Chart below show US Unemployment Rate for past 70 yrs.
Two parties involved – The Powers That Be (TPTB) and the eligible age US worker, we’ll call them STIFF’s – as in the working (or wish they were) type.
Demarcation Lines – For aurgument’s sake let’s call anything below 5% the Happiness Zone – TPTB and the STIFF’s are in harmony or at least not as concerned with one anothers’ business.
Shaded areas are apparent recessions (in hindsight).
The troughs are considered full or at least ‘acceptable’ employment, nearly all of which are in The Zone.
The uptrends are sharp and they nearly all have the same slope.
Downtrends while understandably not as steep, represent optimism/hope and rising confidence of the STIFF’s that TPTB are working toward their best interest. Failure to ameliorate this hope results in regime change and discomfort for TPTB – like anyone else, self interest is their bottom line.
Yea, nothing new here but I’m a 5th grader.

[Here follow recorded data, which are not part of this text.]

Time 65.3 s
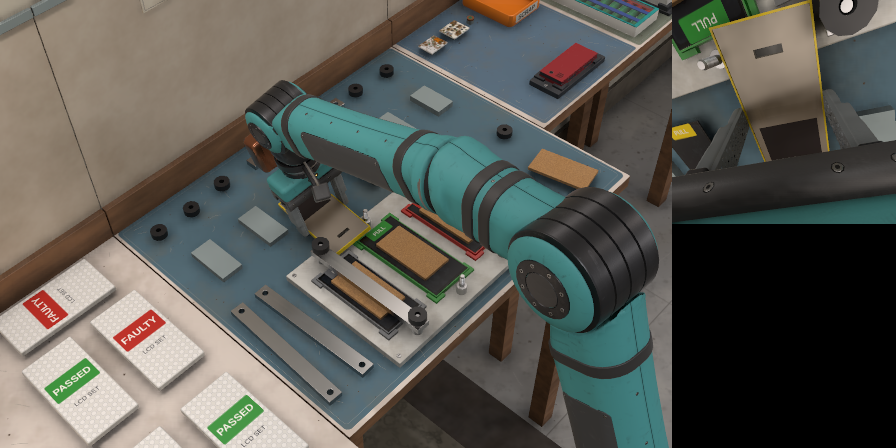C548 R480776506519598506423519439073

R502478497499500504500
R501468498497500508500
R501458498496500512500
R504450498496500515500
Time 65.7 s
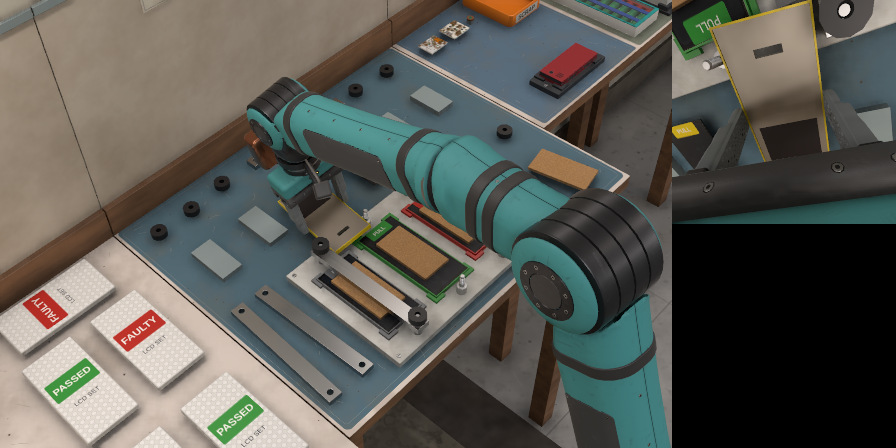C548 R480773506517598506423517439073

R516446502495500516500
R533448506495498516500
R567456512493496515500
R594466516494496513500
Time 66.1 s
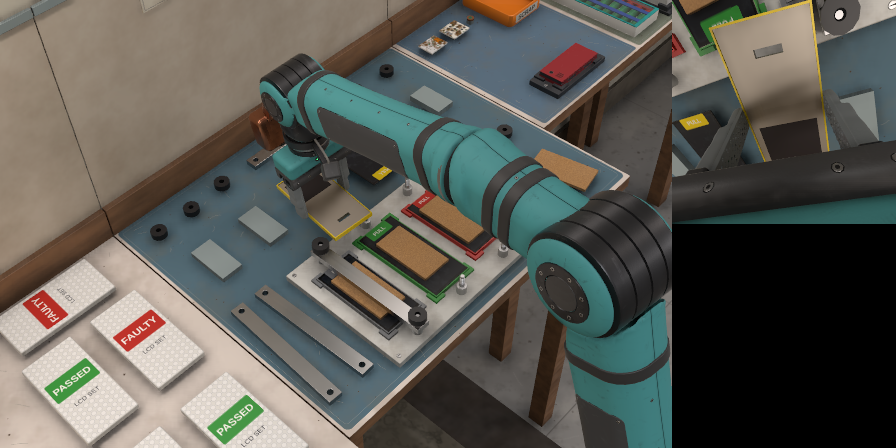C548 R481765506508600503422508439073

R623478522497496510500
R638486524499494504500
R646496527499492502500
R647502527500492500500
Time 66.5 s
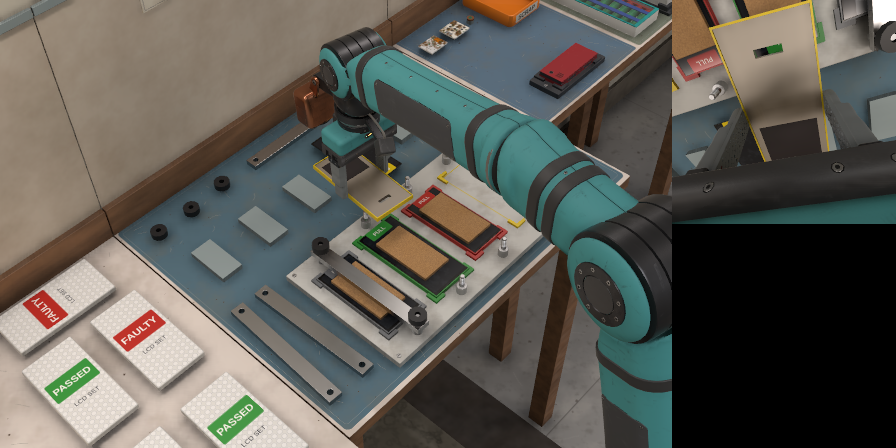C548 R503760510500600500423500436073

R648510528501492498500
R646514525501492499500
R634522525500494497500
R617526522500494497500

So here’s what I see as the most predictive thing about this chart – note the widening wedge patterns in the STIFF’s vs. TPTB cycles – 1950-1960 (3 ct) 1970-1980 (3 ct) and most recently 2000-Current (2 ct) – very symetrical. Then notice the downward slope behavior and duration of ‘peak employment’ at the bottom of the troughs – on a month-to-month basis (google macrotrends for interactive chart), they are somewhat rounded, lie in a tight % range, and only last anywhere from 12-24 months (once 36 months in the late 60’s).

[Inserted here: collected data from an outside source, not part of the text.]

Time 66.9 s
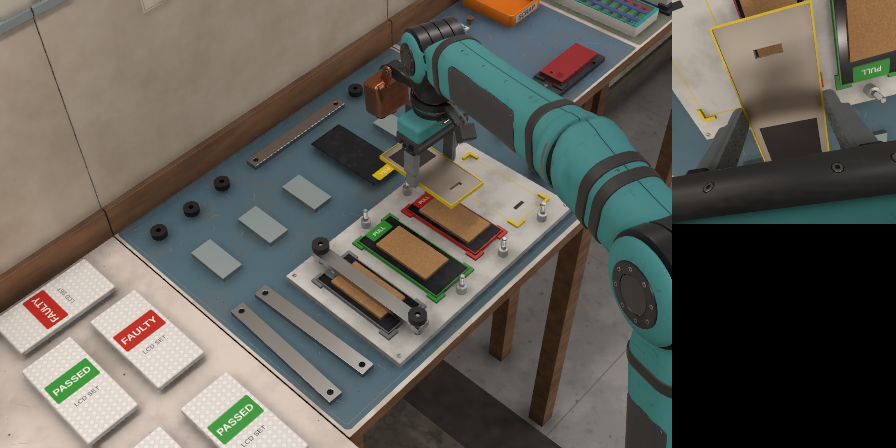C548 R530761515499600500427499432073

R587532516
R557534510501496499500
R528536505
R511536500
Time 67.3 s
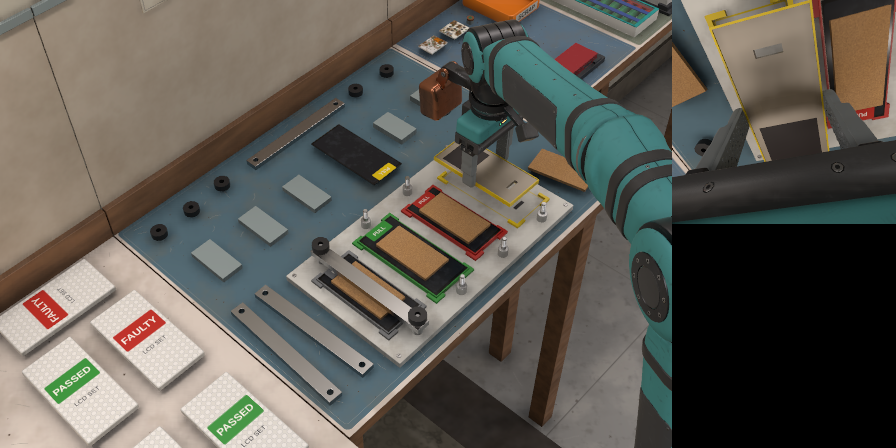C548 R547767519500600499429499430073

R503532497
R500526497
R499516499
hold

It makes sense to me that the cycles come in higher-lows and higher-highs since the first attempt at ‘fixing’ whatever problem may be at hand (inflation, stagflation, tech bubble burst, debt crisis etc) turns out not to be an entirely sucessful, but one that gets the economy through the next election cycle or two.

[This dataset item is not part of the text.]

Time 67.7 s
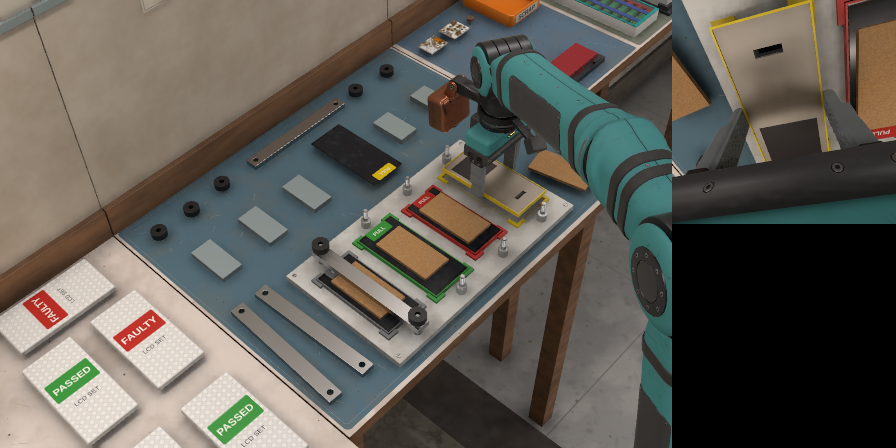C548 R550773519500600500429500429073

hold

The one striking thing is THE TROUGHS DON’T LAST – the battle between TPTB and the STIFF’s is as cyclical today as it was 70 yrs ago – sure as winter comes.
Ok, so now look at where we are (or have been) in the past 14 months – the slope has CHANGED, we are below 5% unemployment (for the most part STIFF’s are happy or oblivious). Note also how this is what might be (likely in my view) the bottom of wave 3, however this time the peak will not be 10%, but much higher – again symetry is the most likely outcome.
Finally the forecast – 2 scenario’s on slightly different time scales.
1) 4.6% is the final trough in the current cycle – not likely to go below that IMO for two reasons – slope change has already occurred 14 months ago and is in roughly in line with 1999 and 2007 ‘peak’ employment rates. – The forecast, again assuming symetry, we are now nearly 2 months past peak employment and within the next 6-12 months another recession will have begun and unemployment will spike on its way to well beyond 11% if the 3 cycle trend holds – this could get scary quick.
2) we may in fact revisit 4.6%, maybe a one month spike lower which would extend the next recession and unemployment spike cycle into early-mid 2018.
I do not see how the US will make it to 2019 and beyond without a MAJOR recession and double digit unemployment which is entirely reasonable given we’re at near ZIRP (Fed out of ammo) and most households are back to 2007 debt loads.
What does this have to do with PM’s – I don’t want to be holding paper when the next wave of ‘solutions’ arrive.